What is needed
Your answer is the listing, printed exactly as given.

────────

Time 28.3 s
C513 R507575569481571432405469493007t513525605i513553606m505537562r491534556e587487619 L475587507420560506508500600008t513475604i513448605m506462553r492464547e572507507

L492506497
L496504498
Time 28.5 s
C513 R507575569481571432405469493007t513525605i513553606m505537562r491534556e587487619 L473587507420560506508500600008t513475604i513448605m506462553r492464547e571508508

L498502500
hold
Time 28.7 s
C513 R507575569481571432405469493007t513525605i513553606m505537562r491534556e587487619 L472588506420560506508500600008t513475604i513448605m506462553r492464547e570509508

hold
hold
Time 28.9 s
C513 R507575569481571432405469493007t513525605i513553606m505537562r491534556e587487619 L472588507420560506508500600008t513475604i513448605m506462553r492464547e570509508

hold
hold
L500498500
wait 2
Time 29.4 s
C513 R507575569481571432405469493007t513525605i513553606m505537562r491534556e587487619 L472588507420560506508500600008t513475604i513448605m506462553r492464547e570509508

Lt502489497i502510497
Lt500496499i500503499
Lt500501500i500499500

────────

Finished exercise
Time 28.3 s
C513 R507575569481571432405469493007t513525605i513553606m505537562r491534556e587487619 L475587507420560506508500600008t513475604i513448605m506462553r492464547e572507507

L492506497
L496504498
Time 28.5 s
C513 R507575569481571432405469493007t513525605i513553606m505537562r491534556e587487619 L473587507420560506508500600008t513475604i513448605m506462553r492464547e571508508

L498502500
hold
Time 28.7 s
C513 R507575569481571432405469493007t513525605i513553606m505537562r491534556e587487619 L472588506420560506508500600008t513475604i513448605m506462553r492464547e570509508

hold
hold
Time 28.9 s
C513 R507575569481571432405469493007t513525605i513553606m505537562r491534556e587487619 L472588507420560506508500600008t513475604i513448605m506462553r492464547e570509508

hold
hold
L500498500
wait 2
Time 29.4 s
C513 R507575569481571432405469493007t513525605i513553606m505537562r491534556e587487619 L472588507420560506508500600008t513475604i513448605m506462553r492464547e570509508

Lt502489497i502510497
Lt500496499i500503499
Lt500501500i500499500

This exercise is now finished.